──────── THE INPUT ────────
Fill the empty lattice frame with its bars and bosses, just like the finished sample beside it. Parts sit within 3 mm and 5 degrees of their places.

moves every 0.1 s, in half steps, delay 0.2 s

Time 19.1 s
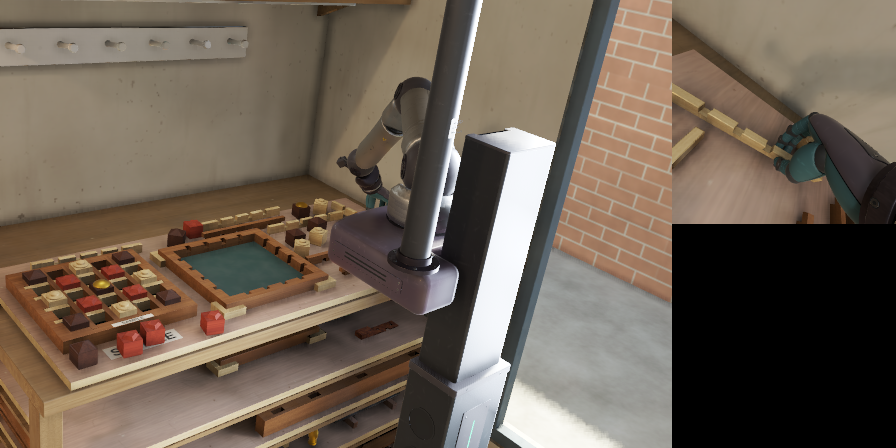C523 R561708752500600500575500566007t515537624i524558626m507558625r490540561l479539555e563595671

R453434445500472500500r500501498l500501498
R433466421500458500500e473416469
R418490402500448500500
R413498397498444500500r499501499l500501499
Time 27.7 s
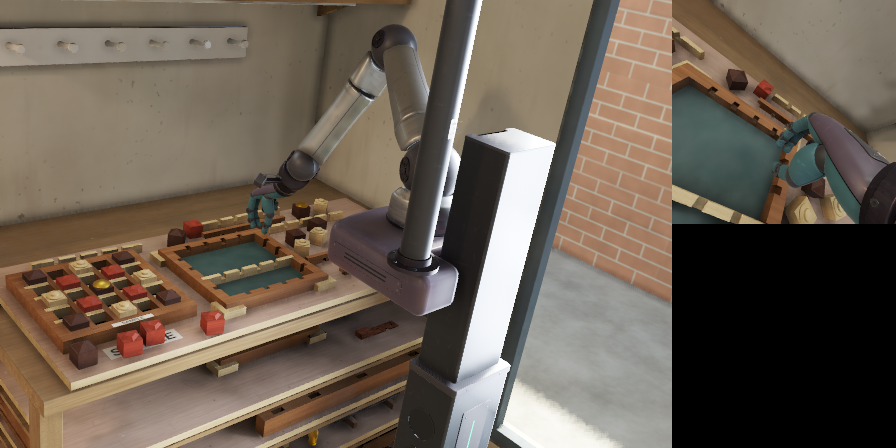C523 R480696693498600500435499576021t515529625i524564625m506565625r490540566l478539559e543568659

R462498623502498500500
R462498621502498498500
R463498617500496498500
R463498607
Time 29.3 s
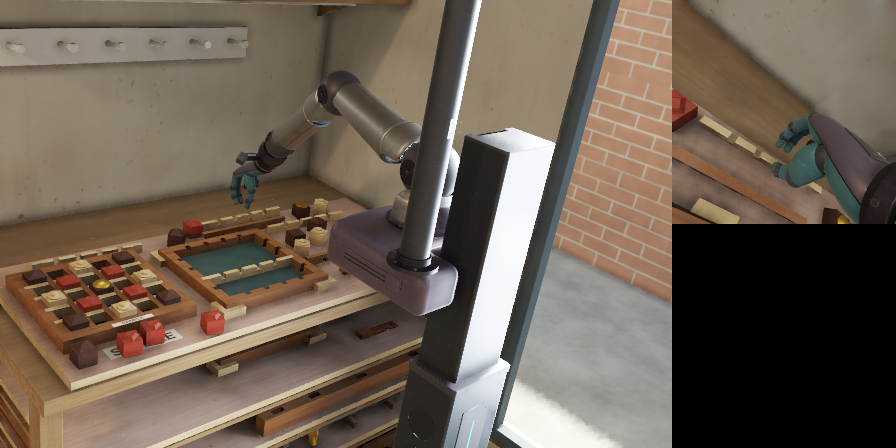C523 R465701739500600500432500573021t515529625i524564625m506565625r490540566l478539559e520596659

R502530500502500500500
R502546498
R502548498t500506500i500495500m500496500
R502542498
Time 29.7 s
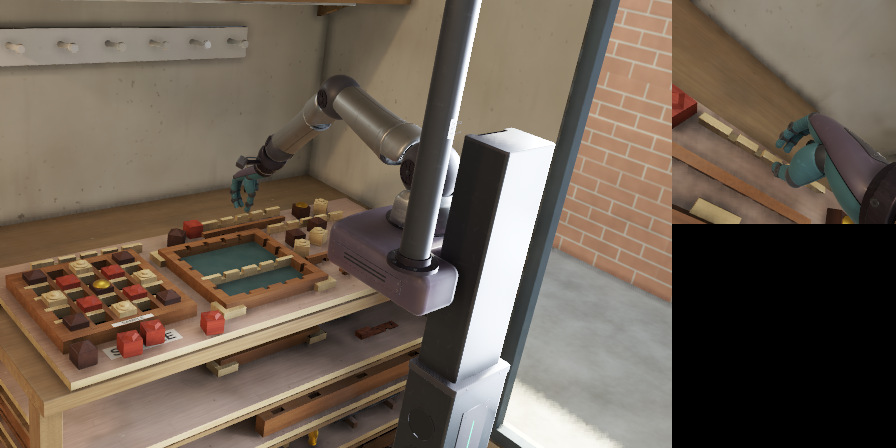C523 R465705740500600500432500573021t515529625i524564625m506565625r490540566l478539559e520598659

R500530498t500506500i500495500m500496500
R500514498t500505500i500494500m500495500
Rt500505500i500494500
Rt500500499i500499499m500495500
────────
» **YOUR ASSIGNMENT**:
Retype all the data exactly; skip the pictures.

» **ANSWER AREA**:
Fill the empty lattice frame with its bars and bosses, just like the finished sample beside it. Parts sit within 3 mm and 5 degrees of their places.

moves every 0.1 s, in half steps, delay 0.2 s

Time 19.1 s
C523 R561708752500600500575500566007t515537624i524558626m507558625r490540561l479539555e563595671

R453434445500472500500r500501498l500501498
R433466421500458500500e473416469
R418490402500448500500
R413498397498444500500r499501499l500501499
Time 27.7 s
C523 R480696693498600500435499576021t515529625i524564625m506565625r490540566l478539559e543568659

R462498623502498500500
R462498621502498498500
R463498617500496498500
R463498607
Time 29.3 s
C523 R465701739500600500432500573021t515529625i524564625m506565625r490540566l478539559e520596659

R502530500502500500500
R502546498
R502548498t500506500i500495500m500496500
R502542498
Time 29.7 s
C523 R465705740500600500432500573021t515529625i524564625m506565625r490540566l478539559e520598659

R500530498t500506500i500495500m500496500
R500514498t500505500i500494500m500495500
Rt500505500i500494500
Rt500500499i500499499m500495500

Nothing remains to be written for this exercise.